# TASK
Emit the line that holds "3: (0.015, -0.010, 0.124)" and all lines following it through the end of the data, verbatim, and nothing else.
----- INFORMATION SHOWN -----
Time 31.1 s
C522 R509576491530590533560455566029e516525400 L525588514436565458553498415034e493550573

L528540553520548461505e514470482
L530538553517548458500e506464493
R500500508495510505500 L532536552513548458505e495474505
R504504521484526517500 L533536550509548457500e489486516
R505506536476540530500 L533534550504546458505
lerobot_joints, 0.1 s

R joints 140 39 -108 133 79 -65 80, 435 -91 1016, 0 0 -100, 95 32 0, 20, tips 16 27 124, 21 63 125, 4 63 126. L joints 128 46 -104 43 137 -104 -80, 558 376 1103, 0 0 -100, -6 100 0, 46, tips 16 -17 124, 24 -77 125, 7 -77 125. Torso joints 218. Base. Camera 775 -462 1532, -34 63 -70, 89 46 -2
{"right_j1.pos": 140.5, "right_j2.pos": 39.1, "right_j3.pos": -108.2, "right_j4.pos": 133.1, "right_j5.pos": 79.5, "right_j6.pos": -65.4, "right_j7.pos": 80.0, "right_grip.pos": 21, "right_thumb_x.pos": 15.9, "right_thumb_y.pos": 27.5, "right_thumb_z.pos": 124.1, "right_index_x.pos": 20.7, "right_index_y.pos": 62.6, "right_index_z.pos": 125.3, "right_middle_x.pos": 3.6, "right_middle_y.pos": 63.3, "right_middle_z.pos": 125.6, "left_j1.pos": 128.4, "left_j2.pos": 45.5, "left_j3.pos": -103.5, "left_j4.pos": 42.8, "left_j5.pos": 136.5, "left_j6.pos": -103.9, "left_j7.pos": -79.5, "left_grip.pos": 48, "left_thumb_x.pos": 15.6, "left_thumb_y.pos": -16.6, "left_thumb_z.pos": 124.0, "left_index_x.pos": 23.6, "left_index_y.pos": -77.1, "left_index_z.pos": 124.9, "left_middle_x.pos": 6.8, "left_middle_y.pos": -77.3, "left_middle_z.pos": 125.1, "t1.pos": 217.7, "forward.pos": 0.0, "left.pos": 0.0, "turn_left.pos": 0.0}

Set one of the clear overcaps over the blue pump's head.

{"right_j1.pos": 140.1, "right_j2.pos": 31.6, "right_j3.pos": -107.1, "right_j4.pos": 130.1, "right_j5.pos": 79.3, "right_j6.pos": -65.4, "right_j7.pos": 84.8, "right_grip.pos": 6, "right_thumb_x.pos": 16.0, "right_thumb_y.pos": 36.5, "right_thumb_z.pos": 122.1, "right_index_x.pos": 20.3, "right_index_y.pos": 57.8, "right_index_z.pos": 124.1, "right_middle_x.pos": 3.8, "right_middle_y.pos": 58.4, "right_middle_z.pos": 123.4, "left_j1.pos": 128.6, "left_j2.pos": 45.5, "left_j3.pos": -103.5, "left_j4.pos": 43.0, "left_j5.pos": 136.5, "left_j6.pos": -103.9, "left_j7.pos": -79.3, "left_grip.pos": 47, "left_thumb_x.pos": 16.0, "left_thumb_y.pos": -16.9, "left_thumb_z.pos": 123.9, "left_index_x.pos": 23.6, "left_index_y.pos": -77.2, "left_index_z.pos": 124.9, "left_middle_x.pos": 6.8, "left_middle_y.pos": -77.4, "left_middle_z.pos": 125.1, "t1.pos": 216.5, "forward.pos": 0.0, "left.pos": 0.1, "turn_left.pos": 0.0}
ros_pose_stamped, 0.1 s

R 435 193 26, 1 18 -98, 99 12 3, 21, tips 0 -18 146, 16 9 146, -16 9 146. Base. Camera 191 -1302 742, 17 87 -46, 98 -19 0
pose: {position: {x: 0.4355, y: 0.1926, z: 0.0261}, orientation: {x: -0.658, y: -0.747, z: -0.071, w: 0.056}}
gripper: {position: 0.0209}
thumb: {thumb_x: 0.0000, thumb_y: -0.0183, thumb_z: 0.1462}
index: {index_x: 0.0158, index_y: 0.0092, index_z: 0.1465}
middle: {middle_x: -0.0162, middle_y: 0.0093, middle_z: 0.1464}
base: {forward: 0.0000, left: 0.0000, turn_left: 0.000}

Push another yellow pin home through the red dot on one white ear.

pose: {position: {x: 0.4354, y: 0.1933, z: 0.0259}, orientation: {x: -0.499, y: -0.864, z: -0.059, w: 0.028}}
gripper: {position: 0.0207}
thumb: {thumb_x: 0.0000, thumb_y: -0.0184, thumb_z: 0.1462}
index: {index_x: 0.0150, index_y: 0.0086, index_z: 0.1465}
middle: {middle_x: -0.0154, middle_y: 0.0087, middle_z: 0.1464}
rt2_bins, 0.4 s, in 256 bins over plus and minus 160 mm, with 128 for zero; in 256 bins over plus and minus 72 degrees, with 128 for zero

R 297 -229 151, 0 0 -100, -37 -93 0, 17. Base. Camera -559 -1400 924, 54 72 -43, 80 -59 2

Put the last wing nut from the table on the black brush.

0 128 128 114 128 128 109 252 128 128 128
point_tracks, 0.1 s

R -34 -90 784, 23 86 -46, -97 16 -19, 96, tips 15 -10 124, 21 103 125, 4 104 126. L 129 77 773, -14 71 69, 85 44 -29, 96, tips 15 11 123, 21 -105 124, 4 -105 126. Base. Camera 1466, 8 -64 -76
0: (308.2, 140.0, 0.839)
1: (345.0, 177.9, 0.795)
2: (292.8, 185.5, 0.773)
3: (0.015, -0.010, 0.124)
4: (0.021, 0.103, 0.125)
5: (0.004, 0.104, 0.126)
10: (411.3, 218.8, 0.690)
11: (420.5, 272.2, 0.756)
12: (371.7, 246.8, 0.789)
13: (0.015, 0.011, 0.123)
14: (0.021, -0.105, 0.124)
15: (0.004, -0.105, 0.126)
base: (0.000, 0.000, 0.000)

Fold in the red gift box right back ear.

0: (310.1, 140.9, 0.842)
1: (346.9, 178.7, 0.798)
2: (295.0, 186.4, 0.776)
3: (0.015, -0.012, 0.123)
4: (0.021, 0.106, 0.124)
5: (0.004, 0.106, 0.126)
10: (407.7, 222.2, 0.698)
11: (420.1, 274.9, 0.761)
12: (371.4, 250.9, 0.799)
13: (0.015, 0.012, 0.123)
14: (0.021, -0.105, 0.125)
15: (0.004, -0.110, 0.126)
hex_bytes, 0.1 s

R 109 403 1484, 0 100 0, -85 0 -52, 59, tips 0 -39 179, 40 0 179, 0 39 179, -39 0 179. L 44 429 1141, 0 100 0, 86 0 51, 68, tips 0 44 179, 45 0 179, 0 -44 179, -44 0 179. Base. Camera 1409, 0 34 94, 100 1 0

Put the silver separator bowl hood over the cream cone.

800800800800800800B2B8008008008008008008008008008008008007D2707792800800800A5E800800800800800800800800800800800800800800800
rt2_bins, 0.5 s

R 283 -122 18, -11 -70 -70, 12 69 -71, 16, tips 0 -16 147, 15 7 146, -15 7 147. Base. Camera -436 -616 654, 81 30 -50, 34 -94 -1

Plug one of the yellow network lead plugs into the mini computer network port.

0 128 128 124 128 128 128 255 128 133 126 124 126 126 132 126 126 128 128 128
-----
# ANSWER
3: (0.015, -0.010, 0.124)
4: (0.021, 0.103, 0.125)
5: (0.004, 0.104, 0.126)
10: (411.3, 218.8, 0.690)
11: (420.5, 272.2, 0.756)
12: (371.7, 246.8, 0.789)
13: (0.015, 0.011, 0.123)
14: (0.021, -0.105, 0.124)
15: (0.004, -0.105, 0.126)
base: (0.000, 0.000, 0.000)

Fold in the red gift box right back ear.

0: (310.1, 140.9, 0.842)
1: (346.9, 178.7, 0.798)
2: (295.0, 186.4, 0.776)
3: (0.015, -0.012, 0.123)
4: (0.021, 0.106, 0.124)
5: (0.004, 0.106, 0.126)
10: (407.7, 222.2, 0.698)
11: (420.1, 274.9, 0.761)
12: (371.4, 250.9, 0.799)
13: (0.015, 0.012, 0.123)
14: (0.021, -0.105, 0.125)
15: (0.004, -0.110, 0.126)
hex_bytes, 0.1 s

R 109 403 1484, 0 100 0, -85 0 -52, 59, tips 0 -39 179, 40 0 179, 0 39 179, -39 0 179. L 44 429 1141, 0 100 0, 86 0 51, 68, tips 0 44 179, 45 0 179, 0 -44 179, -44 0 179. Base. Camera 1409, 0 34 94, 100 1 0

Put the silver separator bowl hood over the cream cone.

800800800800800800B2B8008008008008008008008008008008008007D2707792800800800A5E800800800800800800800800800800800800800800800
rt2_bins, 0.5 s

R 283 -122 18, -11 -70 -70, 12 69 -71, 16, tips 0 -16 147, 15 7 146, -15 7 147. Base. Camera -436 -616 654, 81 30 -50, 34 -94 -1

Plug one of the yellow network lead plugs into the mini computer network port.

0 128 128 124 128 128 128 255 128 133 126 124 126 126 132 126 126 128 128 128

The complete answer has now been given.